Harvard Law School Professor Cass Sunstein ’78 will be appointed as administrator of the Office of Information and Regulatory Affairs, the Washington Post and Wall Street Journal reported today.
In his new post, Sunstein will oversee all governmental regulations. The job is viewed as one of the most crucial in the new administration. Sunstein will be tackling many new regulation issues, including an overhaul of the financial services industry, an attempt to pass universal healthcare, and new efforts to control greenhouse gas emissions.
A prolific scholar, Sunstein is known for his expertise in the field of law and behavioral economics, which seeks to shape law and policy around the way research shows people actually behave.
Sunstein has thought extensively about how laws and regulation should deal with some of the biggest hazards of the 21st century. In his most recent book, “Nudge: Improving Decisions about Health, Wealth, and Happiness,” Sunstein and co-author Richard Thaler discuss how people can be encouraged to make better decisions. He is also the author of the recent “Worst-Case Scenarios,” which discusses how citizens and leaders should assess dangers—ranging from climate change to terrorism—and react in ways that best protect present and future generations.
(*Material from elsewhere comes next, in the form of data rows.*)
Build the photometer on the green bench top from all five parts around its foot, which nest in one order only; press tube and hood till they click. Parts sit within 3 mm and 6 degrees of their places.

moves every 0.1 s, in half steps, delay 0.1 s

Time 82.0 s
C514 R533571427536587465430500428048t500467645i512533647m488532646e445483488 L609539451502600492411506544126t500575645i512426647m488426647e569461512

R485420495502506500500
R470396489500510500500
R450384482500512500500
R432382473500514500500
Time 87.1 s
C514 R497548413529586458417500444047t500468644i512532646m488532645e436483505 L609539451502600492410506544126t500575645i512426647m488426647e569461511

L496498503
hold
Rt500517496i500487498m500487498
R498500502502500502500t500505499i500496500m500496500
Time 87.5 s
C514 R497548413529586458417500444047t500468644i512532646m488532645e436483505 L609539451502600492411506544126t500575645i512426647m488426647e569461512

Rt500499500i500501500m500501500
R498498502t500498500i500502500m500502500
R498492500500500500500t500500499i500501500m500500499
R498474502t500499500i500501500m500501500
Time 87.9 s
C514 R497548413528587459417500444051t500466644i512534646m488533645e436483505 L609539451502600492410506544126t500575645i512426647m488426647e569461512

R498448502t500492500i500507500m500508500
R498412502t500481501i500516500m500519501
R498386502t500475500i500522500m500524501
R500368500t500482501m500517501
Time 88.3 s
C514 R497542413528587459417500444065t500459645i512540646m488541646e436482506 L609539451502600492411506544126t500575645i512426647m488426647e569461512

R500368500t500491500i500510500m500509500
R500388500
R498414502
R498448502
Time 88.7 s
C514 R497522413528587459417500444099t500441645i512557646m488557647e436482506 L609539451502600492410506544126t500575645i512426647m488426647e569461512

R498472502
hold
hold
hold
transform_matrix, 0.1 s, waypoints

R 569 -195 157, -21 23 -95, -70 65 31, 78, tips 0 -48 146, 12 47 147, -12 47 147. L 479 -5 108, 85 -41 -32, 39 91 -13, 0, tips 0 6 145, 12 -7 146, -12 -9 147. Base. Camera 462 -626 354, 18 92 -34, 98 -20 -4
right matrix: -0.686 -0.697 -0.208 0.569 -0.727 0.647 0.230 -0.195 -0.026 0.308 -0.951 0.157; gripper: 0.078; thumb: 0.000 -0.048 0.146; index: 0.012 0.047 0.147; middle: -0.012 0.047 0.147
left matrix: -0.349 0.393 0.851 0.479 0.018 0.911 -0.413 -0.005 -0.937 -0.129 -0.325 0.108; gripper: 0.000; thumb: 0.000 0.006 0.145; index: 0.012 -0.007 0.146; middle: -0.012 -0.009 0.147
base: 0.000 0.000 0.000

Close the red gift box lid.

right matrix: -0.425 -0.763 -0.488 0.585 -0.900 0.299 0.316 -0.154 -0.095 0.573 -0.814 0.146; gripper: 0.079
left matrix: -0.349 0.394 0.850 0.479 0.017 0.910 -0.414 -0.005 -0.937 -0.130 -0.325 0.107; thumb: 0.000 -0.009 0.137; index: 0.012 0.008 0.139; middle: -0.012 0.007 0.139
Sunstein joined the HLS faculty last year as the Felix Frankfurter Professor of Law and previously taught at the University of Chicago Law School.
Following his graduation from Harvard Law School, Sunstein went on to clerk for Justice Benjamin Kaplan of the Massachusetts Supreme Judicial Court and Justice Thurgood Marshall of the U.S. Supreme Court. He also worked in the Department of Justice as an attorney-advisor in the Office of Legal Counsel.